ViewController as Popup While Wait for Dispatch Semaphore

I am using a Dispatch Semaphore to wait while I make a URL JSON request, and this wait might take a while. To overcome this situation I decided to make a new view and show it as pop up while the request is being made. For that I used the code below:

func tableView(_ tableView: UITableView, didSelectRowAt indexPath: IndexPath) {
let semaphore = DispatchSemaphore(value: 0)

self.api.requestMedicationsByReagent(method: 1, ean: "", hash: medHash!, gen: generic) { output in
self.objects = output
// Thread will wait here until async task closure is complete
let _ = semaphore.wait(timeout: DispatchTime.distantFuture)

Where showPopUp does:

func showPopUp() {
let popOverVC = UIStoryboard(name: "Main", bundle: nil).instantiateViewController(withIdentifier: "loadingPopUp") as! PopUpViewController

popOverVC.view.frame = self.view.frame
popOverVC.didMove(toParentViewController: self)
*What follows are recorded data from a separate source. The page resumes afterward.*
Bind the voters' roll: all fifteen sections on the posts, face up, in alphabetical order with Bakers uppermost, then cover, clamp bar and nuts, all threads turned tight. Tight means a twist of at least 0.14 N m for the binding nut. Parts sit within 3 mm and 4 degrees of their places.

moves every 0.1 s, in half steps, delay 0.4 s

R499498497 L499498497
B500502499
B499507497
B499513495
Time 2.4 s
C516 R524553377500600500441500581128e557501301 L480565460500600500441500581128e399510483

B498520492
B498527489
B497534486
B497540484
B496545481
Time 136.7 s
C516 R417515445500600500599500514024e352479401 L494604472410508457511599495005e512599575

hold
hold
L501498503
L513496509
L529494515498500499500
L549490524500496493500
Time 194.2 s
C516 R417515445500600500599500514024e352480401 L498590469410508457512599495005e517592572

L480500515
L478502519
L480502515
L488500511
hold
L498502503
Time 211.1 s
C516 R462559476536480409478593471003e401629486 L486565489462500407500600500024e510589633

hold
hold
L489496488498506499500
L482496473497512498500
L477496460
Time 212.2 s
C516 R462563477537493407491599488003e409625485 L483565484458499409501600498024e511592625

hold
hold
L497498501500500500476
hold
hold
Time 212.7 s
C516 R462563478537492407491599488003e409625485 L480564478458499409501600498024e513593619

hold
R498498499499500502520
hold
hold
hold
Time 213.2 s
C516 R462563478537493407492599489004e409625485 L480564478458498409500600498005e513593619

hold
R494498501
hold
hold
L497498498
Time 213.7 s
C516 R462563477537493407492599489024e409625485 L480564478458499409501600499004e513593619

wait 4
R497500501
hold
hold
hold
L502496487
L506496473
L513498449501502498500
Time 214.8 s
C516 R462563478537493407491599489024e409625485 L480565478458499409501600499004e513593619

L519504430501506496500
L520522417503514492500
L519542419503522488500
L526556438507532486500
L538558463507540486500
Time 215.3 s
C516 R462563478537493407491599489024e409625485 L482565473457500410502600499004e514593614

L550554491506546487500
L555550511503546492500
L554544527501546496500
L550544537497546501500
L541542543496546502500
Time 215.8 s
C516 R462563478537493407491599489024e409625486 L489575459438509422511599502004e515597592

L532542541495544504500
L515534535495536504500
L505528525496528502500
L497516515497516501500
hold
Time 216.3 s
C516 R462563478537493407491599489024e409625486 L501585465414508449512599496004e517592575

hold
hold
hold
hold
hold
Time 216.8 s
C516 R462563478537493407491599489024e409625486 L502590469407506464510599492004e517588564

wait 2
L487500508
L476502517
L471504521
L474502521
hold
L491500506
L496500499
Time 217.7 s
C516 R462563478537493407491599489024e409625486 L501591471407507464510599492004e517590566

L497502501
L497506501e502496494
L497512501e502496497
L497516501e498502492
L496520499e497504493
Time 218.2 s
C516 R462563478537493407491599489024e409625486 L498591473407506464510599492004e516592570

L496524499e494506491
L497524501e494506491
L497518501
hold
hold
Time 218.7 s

The problem with that is, the showPopUp function is only being called after de request is already made and the pop-up view just flashes on the screen. How do I call it before the request?

Rob Rob
Answer Source

The problem is that wait is going to block the main thread until the semaphore performs the signal, blocking the UI (amongst other things) in the process.

I'd suggest that you eliminate that semaphore entirely. (It's a really bad practice, in general, anyway.) Just show the popup before you initiate your asynchronous request and dismiss it in the completion handler (making sure to dispatch that to the main queue if your completion handler doesn't run on the main thread).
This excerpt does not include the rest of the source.